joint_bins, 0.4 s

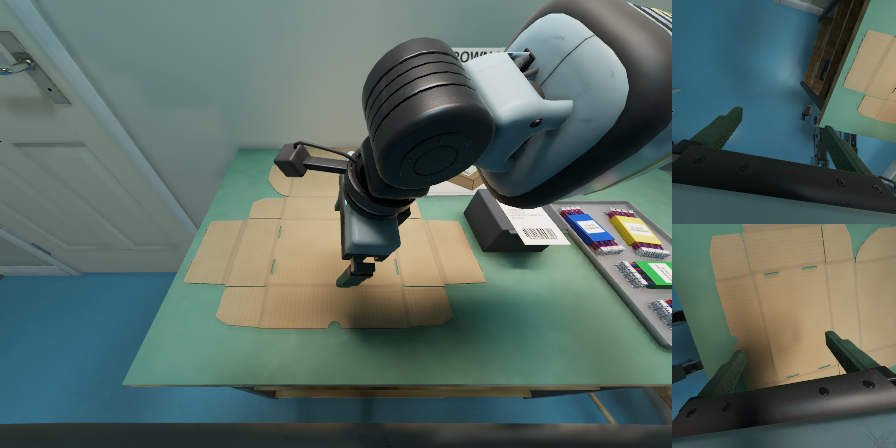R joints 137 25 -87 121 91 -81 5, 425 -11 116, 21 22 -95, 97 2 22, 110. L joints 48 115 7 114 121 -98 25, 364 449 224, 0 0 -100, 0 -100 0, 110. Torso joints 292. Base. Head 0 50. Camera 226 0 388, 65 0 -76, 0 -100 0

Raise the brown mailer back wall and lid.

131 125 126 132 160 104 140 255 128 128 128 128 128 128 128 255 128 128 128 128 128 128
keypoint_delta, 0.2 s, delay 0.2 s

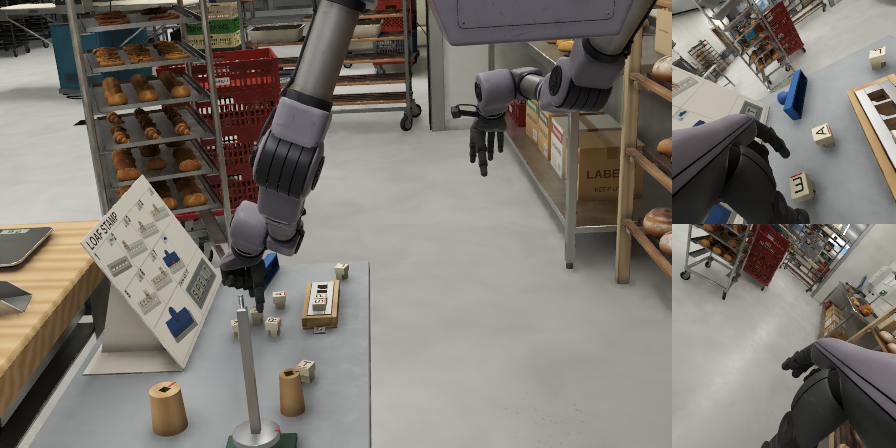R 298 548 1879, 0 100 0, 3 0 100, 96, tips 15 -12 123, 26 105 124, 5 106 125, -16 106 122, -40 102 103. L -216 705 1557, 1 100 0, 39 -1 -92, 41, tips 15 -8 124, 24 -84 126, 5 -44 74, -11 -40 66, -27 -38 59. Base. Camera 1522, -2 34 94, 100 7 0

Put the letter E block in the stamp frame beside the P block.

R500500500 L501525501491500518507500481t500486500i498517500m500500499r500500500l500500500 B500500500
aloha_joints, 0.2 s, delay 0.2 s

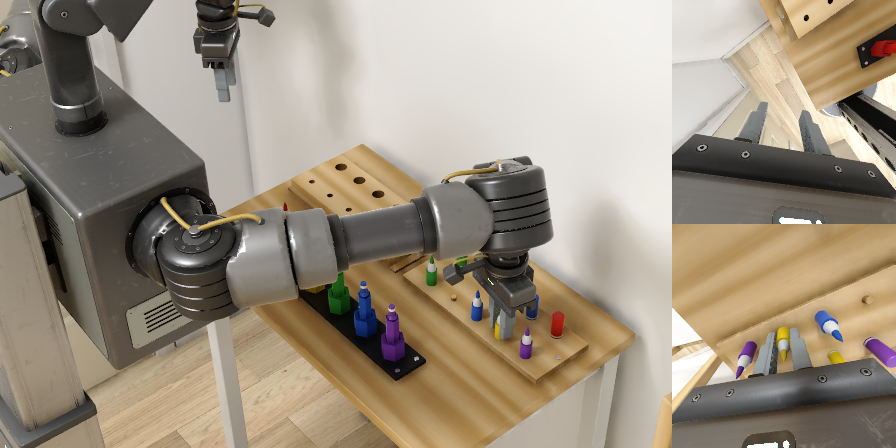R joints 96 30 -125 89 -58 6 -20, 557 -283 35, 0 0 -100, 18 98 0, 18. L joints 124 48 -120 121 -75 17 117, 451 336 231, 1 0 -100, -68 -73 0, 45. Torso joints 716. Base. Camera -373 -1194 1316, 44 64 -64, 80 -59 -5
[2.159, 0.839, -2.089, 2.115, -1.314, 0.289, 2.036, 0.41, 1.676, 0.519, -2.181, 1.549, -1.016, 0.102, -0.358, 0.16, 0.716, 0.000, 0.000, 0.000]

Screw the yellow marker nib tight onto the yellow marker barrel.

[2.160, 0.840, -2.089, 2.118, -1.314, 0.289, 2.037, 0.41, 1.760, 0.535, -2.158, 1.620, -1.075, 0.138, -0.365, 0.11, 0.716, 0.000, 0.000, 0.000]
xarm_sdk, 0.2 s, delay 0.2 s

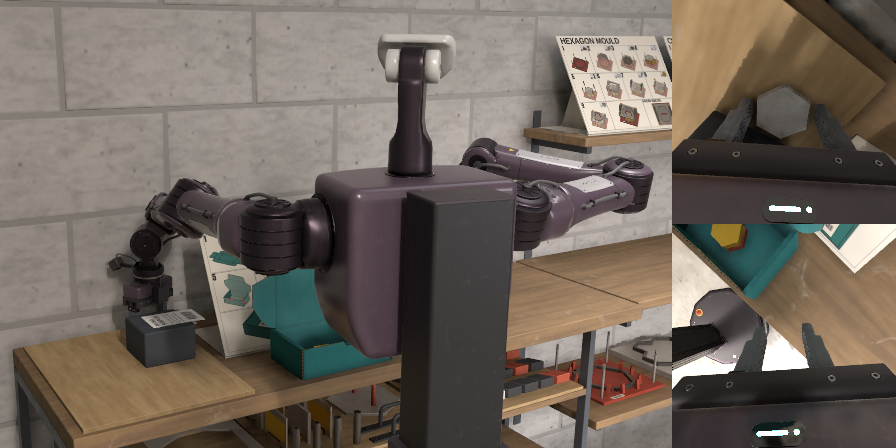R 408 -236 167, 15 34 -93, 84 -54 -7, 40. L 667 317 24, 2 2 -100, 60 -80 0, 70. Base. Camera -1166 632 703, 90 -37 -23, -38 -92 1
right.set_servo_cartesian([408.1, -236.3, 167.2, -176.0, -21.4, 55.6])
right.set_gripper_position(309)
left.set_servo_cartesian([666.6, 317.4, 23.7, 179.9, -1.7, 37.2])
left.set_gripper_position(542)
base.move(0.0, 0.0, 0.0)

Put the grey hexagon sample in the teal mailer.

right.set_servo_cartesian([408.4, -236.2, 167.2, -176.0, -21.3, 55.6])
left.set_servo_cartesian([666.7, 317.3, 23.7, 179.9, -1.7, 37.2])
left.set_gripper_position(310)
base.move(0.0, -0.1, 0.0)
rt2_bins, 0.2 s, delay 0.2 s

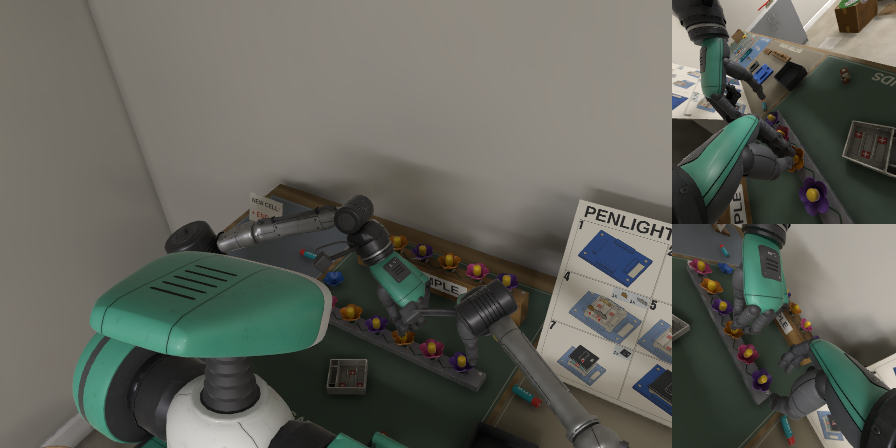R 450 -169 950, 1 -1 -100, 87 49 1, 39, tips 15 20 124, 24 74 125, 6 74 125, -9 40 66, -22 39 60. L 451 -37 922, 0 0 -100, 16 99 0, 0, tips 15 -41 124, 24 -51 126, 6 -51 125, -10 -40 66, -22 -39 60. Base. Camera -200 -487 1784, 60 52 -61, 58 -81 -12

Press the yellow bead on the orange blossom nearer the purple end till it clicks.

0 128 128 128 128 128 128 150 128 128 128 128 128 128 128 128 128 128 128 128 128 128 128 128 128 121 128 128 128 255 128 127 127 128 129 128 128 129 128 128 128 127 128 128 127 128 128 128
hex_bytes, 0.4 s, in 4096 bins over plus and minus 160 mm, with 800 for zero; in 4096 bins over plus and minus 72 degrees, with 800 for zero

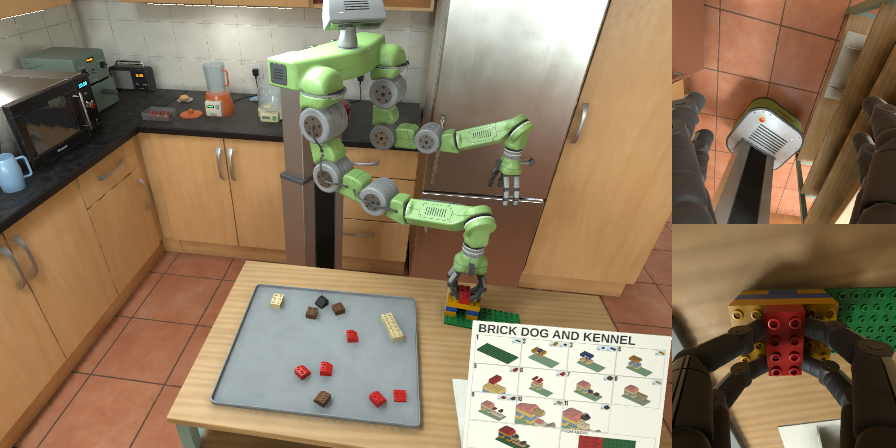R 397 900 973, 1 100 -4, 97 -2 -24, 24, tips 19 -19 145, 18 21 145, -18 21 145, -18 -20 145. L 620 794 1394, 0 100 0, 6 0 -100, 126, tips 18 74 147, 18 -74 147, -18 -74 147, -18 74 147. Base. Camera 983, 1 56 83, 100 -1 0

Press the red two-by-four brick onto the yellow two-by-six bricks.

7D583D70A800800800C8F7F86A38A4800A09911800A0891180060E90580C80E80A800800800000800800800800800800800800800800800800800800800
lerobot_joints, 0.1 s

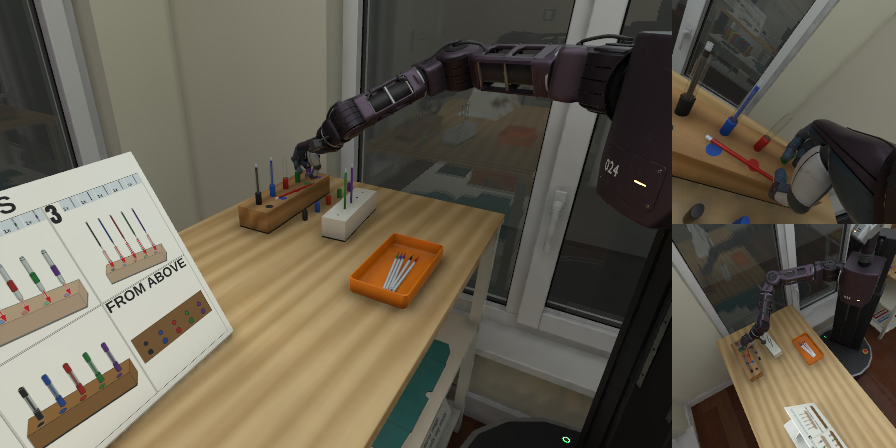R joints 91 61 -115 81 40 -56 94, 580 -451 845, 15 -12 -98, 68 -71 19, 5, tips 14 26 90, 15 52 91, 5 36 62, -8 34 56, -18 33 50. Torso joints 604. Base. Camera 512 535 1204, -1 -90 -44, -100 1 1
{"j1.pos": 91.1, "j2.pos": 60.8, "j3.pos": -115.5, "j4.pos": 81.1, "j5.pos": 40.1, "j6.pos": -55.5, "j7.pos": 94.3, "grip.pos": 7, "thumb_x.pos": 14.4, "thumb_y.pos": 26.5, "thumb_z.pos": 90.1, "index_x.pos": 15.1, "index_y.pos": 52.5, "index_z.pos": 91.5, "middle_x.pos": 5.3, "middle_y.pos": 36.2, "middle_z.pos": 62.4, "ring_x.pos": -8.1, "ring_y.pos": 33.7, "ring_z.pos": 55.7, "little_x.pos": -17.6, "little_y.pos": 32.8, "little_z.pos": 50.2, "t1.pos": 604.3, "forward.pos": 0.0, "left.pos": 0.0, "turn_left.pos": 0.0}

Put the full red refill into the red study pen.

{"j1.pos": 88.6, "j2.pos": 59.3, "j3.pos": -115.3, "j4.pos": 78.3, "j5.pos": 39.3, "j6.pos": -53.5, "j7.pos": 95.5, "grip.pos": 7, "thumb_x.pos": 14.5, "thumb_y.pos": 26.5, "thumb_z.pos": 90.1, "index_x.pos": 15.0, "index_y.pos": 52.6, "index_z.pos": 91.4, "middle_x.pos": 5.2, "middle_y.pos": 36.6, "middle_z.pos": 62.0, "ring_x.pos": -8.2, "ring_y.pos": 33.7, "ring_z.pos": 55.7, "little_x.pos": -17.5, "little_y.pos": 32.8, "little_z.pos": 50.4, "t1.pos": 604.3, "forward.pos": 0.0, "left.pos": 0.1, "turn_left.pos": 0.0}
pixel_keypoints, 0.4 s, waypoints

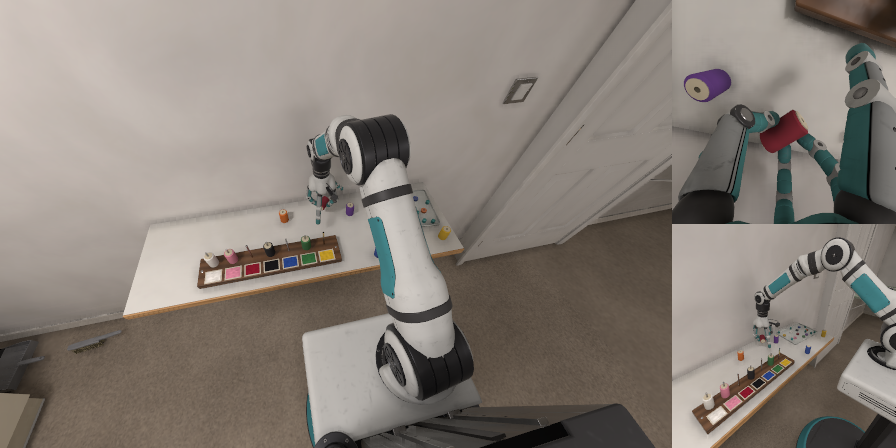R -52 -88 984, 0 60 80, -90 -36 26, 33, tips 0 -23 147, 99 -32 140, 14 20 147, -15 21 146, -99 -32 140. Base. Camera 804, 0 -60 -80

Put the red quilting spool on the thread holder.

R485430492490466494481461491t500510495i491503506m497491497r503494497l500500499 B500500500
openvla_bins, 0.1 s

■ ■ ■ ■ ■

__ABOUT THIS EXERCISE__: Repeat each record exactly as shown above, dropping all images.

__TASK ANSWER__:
joint_bins, 0.4 s

R joints 137 25 -87 121 91 -81 5, 425 -11 116, 21 22 -95, 97 2 22, 110. L joints 48 115 7 114 121 -98 25, 364 449 224, 0 0 -100, 0 -100 0, 110. Torso joints 292. Base. Head 0 50. Camera 226 0 388, 65 0 -76, 0 -100 0

Raise the brown mailer back wall and lid.

131 125 126 132 160 104 140 255 128 128 128 128 128 128 128 255 128 128 128 128 128 128
keypoint_delta, 0.2 s, delay 0.2 s

R 298 548 1879, 0 100 0, 3 0 100, 96, tips 15 -12 123, 26 105 124, 5 106 125, -16 106 122, -40 102 103. L -216 705 1557, 1 100 0, 39 -1 -92, 41, tips 15 -8 124, 24 -84 126, 5 -44 74, -11 -40 66, -27 -38 59. Base. Camera 1522, -2 34 94, 100 7 0

Put the letter E block in the stamp frame beside the P block.

R500500500 L501525501491500518507500481t500486500i498517500m500500499r500500500l500500500 B500500500
aloha_joints, 0.2 s, delay 0.2 s

R joints 96 30 -125 89 -58 6 -20, 557 -283 35, 0 0 -100, 18 98 0, 18. L joints 124 48 -120 121 -75 17 117, 451 336 231, 1 0 -100, -68 -73 0, 45. Torso joints 716. Base. Camera -373 -1194 1316, 44 64 -64, 80 -59 -5
[2.159, 0.839, -2.089, 2.115, -1.314, 0.289, 2.036, 0.41, 1.676, 0.519, -2.181, 1.549, -1.016, 0.102, -0.358, 0.16, 0.716, 0.000, 0.000, 0.000]

Screw the yellow marker nib tight onto the yellow marker barrel.

[2.160, 0.840, -2.089, 2.118, -1.314, 0.289, 2.037, 0.41, 1.760, 0.535, -2.158, 1.620, -1.075, 0.138, -0.365, 0.11, 0.716, 0.000, 0.000, 0.000]
xarm_sdk, 0.2 s, delay 0.2 s

R 408 -236 167, 15 34 -93, 84 -54 -7, 40. L 667 317 24, 2 2 -100, 60 -80 0, 70. Base. Camera -1166 632 703, 90 -37 -23, -38 -92 1
right.set_servo_cartesian([408.1, -236.3, 167.2, -176.0, -21.4, 55.6])
right.set_gripper_position(309)
left.set_servo_cartesian([666.6, 317.4, 23.7, 179.9, -1.7, 37.2])
left.set_gripper_position(542)
base.move(0.0, 0.0, 0.0)

Put the grey hexagon sample in the teal mailer.

right.set_servo_cartesian([408.4, -236.2, 167.2, -176.0, -21.3, 55.6])
left.set_servo_cartesian([666.7, 317.3, 23.7, 179.9, -1.7, 37.2])
left.set_gripper_position(310)
base.move(0.0, -0.1, 0.0)
rt2_bins, 0.2 s, delay 0.2 s

R 450 -169 950, 1 -1 -100, 87 49 1, 39, tips 15 20 124, 24 74 125, 6 74 125, -9 40 66, -22 39 60. L 451 -37 922, 0 0 -100, 16 99 0, 0, tips 15 -41 124, 24 -51 126, 6 -51 125, -10 -40 66, -22 -39 60. Base. Camera -200 -487 1784, 60 52 -61, 58 -81 -12

Press the yellow bead on the orange blossom nearer the purple end till it clicks.

0 128 128 128 128 128 128 150 128 128 128 128 128 128 128 128 128 128 128 128 128 128 128 128 128 121 128 128 128 255 128 127 127 128 129 128 128 129 128 128 128 127 128 128 127 128 128 128
hex_bytes, 0.4 s, in 4096 bins over plus and minus 160 mm, with 800 for zero; in 4096 bins over plus and minus 72 degrees, with 800 for zero

R 397 900 973, 1 100 -4, 97 -2 -24, 24, tips 19 -19 145, 18 21 145, -18 21 145, -18 -20 145. L 620 794 1394, 0 100 0, 6 0 -100, 126, tips 18 74 147, 18 -74 147, -18 -74 147, -18 74 147. Base. Camera 983, 1 56 83, 100 -1 0

Press the red two-by-four brick onto the yellow two-by-six bricks.

7D583D70A800800800C8F7F86A38A4800A09911800A0891180060E90580C80E80A800800800000800800800800800800800800800800800800800800800
lerobot_joints, 0.1 s

R joints 91 61 -115 81 40 -56 94, 580 -451 845, 15 -12 -98, 68 -71 19, 5, tips 14 26 90, 15 52 91, 5 36 62, -8 34 56, -18 33 50. Torso joints 604. Base. Camera 512 535 1204, -1 -90 -44, -100 1 1
{"j1.pos": 91.1, "j2.pos": 60.8, "j3.pos": -115.5, "j4.pos": 81.1, "j5.pos": 40.1, "j6.pos": -55.5, "j7.pos": 94.3, "grip.pos": 7, "thumb_x.pos": 14.4, "thumb_y.pos": 26.5, "thumb_z.pos": 90.1, "index_x.pos": 15.1, "index_y.pos": 52.5, "index_z.pos": 91.5, "middle_x.pos": 5.3, "middle_y.pos": 36.2, "middle_z.pos": 62.4, "ring_x.pos": -8.1, "ring_y.pos": 33.7, "ring_z.pos": 55.7, "little_x.pos": -17.6, "little_y.pos": 32.8, "little_z.pos": 50.2, "t1.pos": 604.3, "forward.pos": 0.0, "left.pos": 0.0, "turn_left.pos": 0.0}

Put the full red refill into the red study pen.

{"j1.pos": 88.6, "j2.pos": 59.3, "j3.pos": -115.3, "j4.pos": 78.3, "j5.pos": 39.3, "j6.pos": -53.5, "j7.pos": 95.5, "grip.pos": 7, "thumb_x.pos": 14.5, "thumb_y.pos": 26.5, "thumb_z.pos": 90.1, "index_x.pos": 15.0, "index_y.pos": 52.6, "index_z.pos": 91.4, "middle_x.pos": 5.2, "middle_y.pos": 36.6, "middle_z.pos": 62.0, "ring_x.pos": -8.2, "ring_y.pos": 33.7, "ring_z.pos": 55.7, "little_x.pos": -17.5, "little_y.pos": 32.8, "little_z.pos": 50.4, "t1.pos": 604.3, "forward.pos": 0.0, "left.pos": 0.1, "turn_left.pos": 0.0}
pixel_keypoints, 0.4 s, waypoints

R -52 -88 984, 0 60 80, -90 -36 26, 33, tips 0 -23 147, 99 -32 140, 14 20 147, -15 21 146, -99 -32 140. Base. Camera 804, 0 -60 -80

Put the red quilting spool on the thread holder.

R485430492490466494481461491t500510495i491503506m497491497r503494497l500500499 B500500500
openvla_bins, 0.1 s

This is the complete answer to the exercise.